Можно также предположить (даже если гипотеза останется не более чем гипотезой), что бурный расцвет психологии в двадцатом веке связан с тем, что в современном мире существуют не только процессы глобализации и интеграции, но и потребность в понимании того, до какой степени мы разные и как нам, таким разным, жить вместе. Если маленькая семья - это большая проблема, если страна-семья чревата гражданской войной и разделением на друзей и врагов народа, то что произойдет с нами, когда мы - наконец-то как и мечтали - сделаем планету одним большим домом с одной семьей внутри? Сможем ли мы совладать с тонкой диалектикой тождественного и различного, не скатываясь ни в одну из крайностей, поскольку крайности - лишь разные стороны одной и той же монеты - психологической катастрофы?
Реальность, с которой имеет дело психолог, явным образом напоминает нам, что мы имеем дело не с "вещами-самими-по-себе", а с образами (мира, общества, других людей и самих себя). Это положение, часто подспудно звучащее в различных присказках ("сколько голов, столько умов", "видеть со своей колокольни"), для психолога является наиважнейшим. Для него не столько важно выяснить "истину" (как, например, для следователя), сколько адекватно реконструировать тот образ мира, который сложился у того или иного человека. Поэтому, даже если бы я узнала (возвращаясь к приведенному мной в самом начале примеру), что объективно отец мальчика, нарисовавшего себя в качестве компьютера, тратит на него сравнительно много времени (например, сравнительно с отцами мальчиков такого же возраста, принадлежащих к такому же социальному слою), то это мало бы что или вообще ничего не изменило бы в образе мира самого мальчика. Для него мир сложился так, что ему для сохранения собственной значимости не остается ничего другого, как мимикрировать под вещь, ставшую, в его понимании, центром притяжения внимания его отца.

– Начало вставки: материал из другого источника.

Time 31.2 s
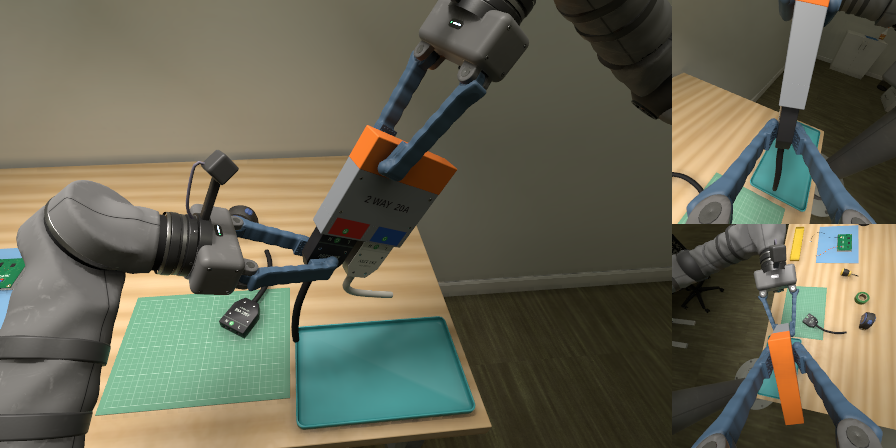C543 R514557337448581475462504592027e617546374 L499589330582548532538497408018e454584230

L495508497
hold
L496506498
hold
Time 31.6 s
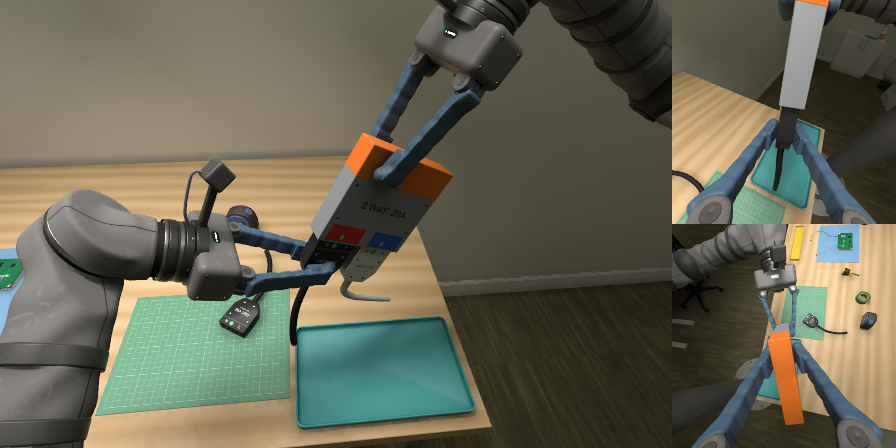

Выражение "мир сложился" означает, что в этом мире уже распределены места и ценности, установлены связи, и его - маленького мальчика - в этом мире нет. Но как докричаться с одной "планеты" до другой, если у ее жителей та даже не отмечена на карте звездного неба? Или если они точно знают, что в этом месте находится нечто совсем другое?
Однако столь явно означенная мной тема различия не исключает понимания, может быть, наоборот, только и делает его возможным. Подлинное понимание начинается тогда, когда, распрощавшись с готовыми шаблонами и "мерками", мы пытаемся услышать другого человека, не уничтожая его "инаковости"; когда мы готовы пойти на то, чтобы вносить поправки в свой уже расчерченный и готовый мир или даже изменять его кардинальным образом. И если мы не путаем наш "образ мира" с миром и видим в нем не эталон, по которому нужно перекроить весь мир, а лишь путеводную карту, на которой есть "белые пятна", и которая таит в себе и ошибки, и новые возможности, то быть может и нам самим остается шанс быть услышанными, увиденными и принятыми на иных, не нами обустроенных, "планетах".